Il y avait la partie polissage pour le verre plat et la partie polissage pour le verre concave et convexe. Le verre était ensuite nettoyé et livré tel quel (prismes, miroirs etc) ou, selon la commande, dirigé vers l’atelier mécanique et montage.


M. Georges Senger était opticien-réparateur.
Il se souvient : « On réglait les prismes des jumelles avec un appareil spécial. Une lumière était projetée sur une sorte d’écran.
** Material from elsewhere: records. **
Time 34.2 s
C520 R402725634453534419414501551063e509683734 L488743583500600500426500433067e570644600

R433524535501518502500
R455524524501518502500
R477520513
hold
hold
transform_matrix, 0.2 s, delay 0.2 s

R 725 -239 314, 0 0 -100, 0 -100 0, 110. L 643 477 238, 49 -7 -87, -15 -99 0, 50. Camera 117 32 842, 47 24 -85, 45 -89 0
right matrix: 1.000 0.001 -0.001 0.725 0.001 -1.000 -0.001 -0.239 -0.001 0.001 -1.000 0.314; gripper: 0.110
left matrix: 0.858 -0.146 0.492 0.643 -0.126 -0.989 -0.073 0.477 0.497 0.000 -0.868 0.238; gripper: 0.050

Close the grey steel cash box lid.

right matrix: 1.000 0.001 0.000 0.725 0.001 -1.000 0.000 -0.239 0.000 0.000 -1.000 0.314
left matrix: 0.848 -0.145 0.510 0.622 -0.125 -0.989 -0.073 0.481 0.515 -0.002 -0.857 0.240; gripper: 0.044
Il fallait régler les prismes pour arriver sur la cible.»
Joseph Dislaire m’explique : « On fabriquait des pièces qui étaient montées dans d’autres appareils tels les loupes pour périscopes, les verres pour les balances (photo à droite), des lentilles concaves mais aussi de gros prismes pour les véhicules blindés de la gendarmerie. »
La clientèle
Les premiers clients furent ceux que M. Schaefer avait à Bruxelles.
Grâce à la publicité, il y eu de nouveaux clients et pas des moindres : l’Observatoire d’Uccle, Glaverbel, l’Institut Géographique National, l’Ecole Royale Militaire, les 4 grandes universités, les firmes VanBerkel, Gevaert, l’Union Minière et bien d’autres.
Il y eut aussi la firme Impulphysik de Hambourg (Allemagne), spécialisée dans les caméras.
A noter que le Roi Léopold 3 visita l’usine le 29 juillet et le 19 août 1964 et y acheta un appareil d’optique pour ses safaris photos.
<<< à suivre >>>
— Notes et références —
[1] Le pyrex est un verre borosilicate résistant à la chaleur car son coefficient de dilatation thermique est très faible. Pyrex est un nom de marque lexicalisé, c’est-à-dire entré dans le langage courant pour désigner des produits qui ne sont pas de marque Pyrex.
[2] Le verre crown est un type de verre optique qu’on distingue des autres verres d’oxydes par son nombre d’Abbe [3] élevé. Ce sont donc des verres à faible dispersion chromatique.
[3] En optique, et plus particulièrement en lunetterie, le nombre d’Abbe, constringence ou coefficient de dispersion d’un verre optique sert à en déterminer la dispersion, c’est-à-dire la variation de l’indice de réfraction avec la longueur d’onde. Il quantifie l’aberration chromatique transversale d’une optique. Le nom a été donné en l’honneur du physicien Ernst Abbe qui a défini la constringence.
[4] Le verre flint, ou flint glass en anglais (de flint, « silex » en anglais), est un type de verre optique qu’on distingue des autres verres d’oxydes par son nombre d’Abbe faible. Ce sont donc des verres très réfringents, c’est-à-dire qu’ils dévient très différemment les rayons lumineux selon leur longueur d’onde.